Defatting heptocytes under flow

There is a critical shortage of transplantable livers in both the US and the world. One method to increase the donor pool is to develop methodology to recondition extended criteria donor grafts, a large portion of which are moderate to severe macrosteatotic livers. Transplantation of these livers often leads to primary nonfunction caused by an increased susceptibility to the effects of ischemia reperfusion injury that result from the harvesting, transportation, and transplantation of the liver. Our lab has developed a novel cocktail of defatting reagents that can, over a period of two days, render hepatocytes lean and with good cell viability and function. Despite this accomplishment, in order to be feasibly performed in a clinical setting, the defatting process must be completed in a matter of hours. The current project focuses on understanding the differences between defatting in a static versus flow environment and then using this information to develop the ideal parameters for defatting whole organs. Our hypothesis in the current work is that using flow and the appropriate defatting agents, steatotic hepatocytes can be defatted in a clinically relevant time of hours, without decreasing cell viability or function. In order to test this hypothesis, a perfusion reactor was constructed which holds microscope slides that can be seeded with fatty hepatocytes. Perfusion of defatting media was performed at different flow rates over a six hour period. Results showed that within a six hour period, significant defatting (as compared to static cultures) was observed at both 2.0 and 4.0 ml/min as indicated by oil red O staining. Current experiments are focused on further evaluation of hepatocyte viability and function (e.g. albumin, urea, and cytochrome P450 function). These types of parametric experiments will form the basis for future perfusions with whole organs from obese rats.

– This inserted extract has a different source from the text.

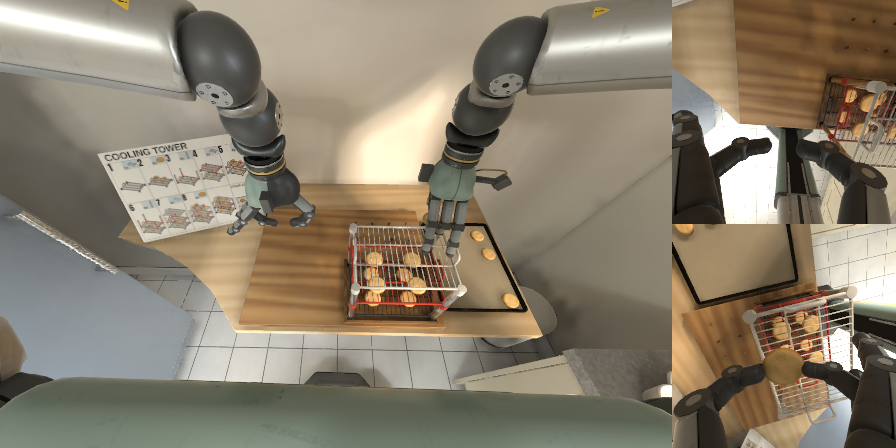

A metabolic flux analyis to quantify the hepatic metabolism during defatting

Macrosteatotic livers, with hepatocytes that have accumulated lipids in the form of large lipid droplets, have been shown to be at a significant risk for primary graft nonfunction due to increased sensitivity to ischemia reperfusion (I/R) injury in the transplantation process. Nearly 30% of donated livers are discarded annually due to their macrosteatotic state. Our lab has previously demonstrated that a cocktail of defatting agents can clear excess lipid storage in fatty livers, thus providing a new means to recondition donated livers that would otherwise be discarded. Currently, however, the process is highly rate-limited and therefore not yet translatable to the workflow of transplant surgeries. To identify reaction-rate limited metabolic pathways in the defatting process, a metabolic flux analysis (MFA) was conducted. The changes in metabolic reaction fluxes of macrosteatotic HepG2 hepatocytes undergoing defatting were elucidated. We hope the insights from the MFA will allow us to metabolically optimize hepatic function in the macrosteatotic state and potentially identify novel metabolic supplements for a more rapid defatting of marginal donor livers.